From: Do we protect freshwater eels or do we drive them to extinction?

Figure 1

Fluctuations of recruitment in tropical juvenile eels in Indonesia between 1997 and 1999. Monthly abundance of 3 tropical juvenile eels collected at the new moon in the Poigar River estuary, north Sulawesi Island of Indonesia from 1997 to 1999 (for October 1997 samples: O1 = first new moon, O2 = second new moon) (Arai et al. 1999; Sugeha et al. 2001). Juvenile eels were collected at the mouth of the tropical river, and they were caught along a 10 m transect along the beach within 1.5 m from shore using 2 triangular scoop nets (mouth 0.3 m2, 1 mm mesh).
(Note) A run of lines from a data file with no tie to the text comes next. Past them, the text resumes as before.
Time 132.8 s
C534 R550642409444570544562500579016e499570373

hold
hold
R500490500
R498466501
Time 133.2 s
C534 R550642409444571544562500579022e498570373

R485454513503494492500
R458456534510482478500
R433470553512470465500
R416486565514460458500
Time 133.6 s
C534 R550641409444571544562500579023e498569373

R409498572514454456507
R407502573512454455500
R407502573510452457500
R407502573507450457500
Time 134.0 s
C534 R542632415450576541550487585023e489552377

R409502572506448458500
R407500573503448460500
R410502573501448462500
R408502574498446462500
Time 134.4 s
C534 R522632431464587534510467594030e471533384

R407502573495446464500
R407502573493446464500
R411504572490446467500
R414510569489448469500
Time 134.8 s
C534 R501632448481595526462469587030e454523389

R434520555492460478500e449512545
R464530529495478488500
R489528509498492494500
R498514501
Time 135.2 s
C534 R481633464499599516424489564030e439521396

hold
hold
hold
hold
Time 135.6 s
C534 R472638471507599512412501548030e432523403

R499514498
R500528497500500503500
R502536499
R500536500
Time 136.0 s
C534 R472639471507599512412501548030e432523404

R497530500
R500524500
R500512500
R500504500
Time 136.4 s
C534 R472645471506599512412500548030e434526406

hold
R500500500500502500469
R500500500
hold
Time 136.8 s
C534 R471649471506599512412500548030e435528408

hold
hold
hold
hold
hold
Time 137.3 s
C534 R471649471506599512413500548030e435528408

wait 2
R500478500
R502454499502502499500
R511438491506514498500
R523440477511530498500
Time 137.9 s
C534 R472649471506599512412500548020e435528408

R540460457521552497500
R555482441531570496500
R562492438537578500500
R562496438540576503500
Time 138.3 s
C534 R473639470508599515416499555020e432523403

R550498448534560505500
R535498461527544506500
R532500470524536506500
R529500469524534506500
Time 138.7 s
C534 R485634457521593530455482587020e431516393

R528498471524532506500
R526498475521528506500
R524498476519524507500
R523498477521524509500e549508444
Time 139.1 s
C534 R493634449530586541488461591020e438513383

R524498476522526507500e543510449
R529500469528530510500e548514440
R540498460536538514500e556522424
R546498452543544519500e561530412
The nets were fished simultaneously at depths of 25 to 50 cm in 10 replicate passes at hourly intervals (Arai et al. 1999; Sugeha et al. 2001). The temporal patterns of juvenile catches suggest tropical juveniles recruit to the estuary throughout the year with considerable inter-annual variation in the recruitment patterns. The recruitment patterns are clearly different from those of European, American, Japanese, Australian and New Zealand eels, which have much shorter seasonal ranges in recruitment period during about half the year or less (Matsui 1952; Haro and Krueger 1988; Gandolfi et al. 1984; Sloane 1984; Jellyman 1977). This figure was drawn using the original data from Arai et al. (1999) and Sugeha et al. (2001).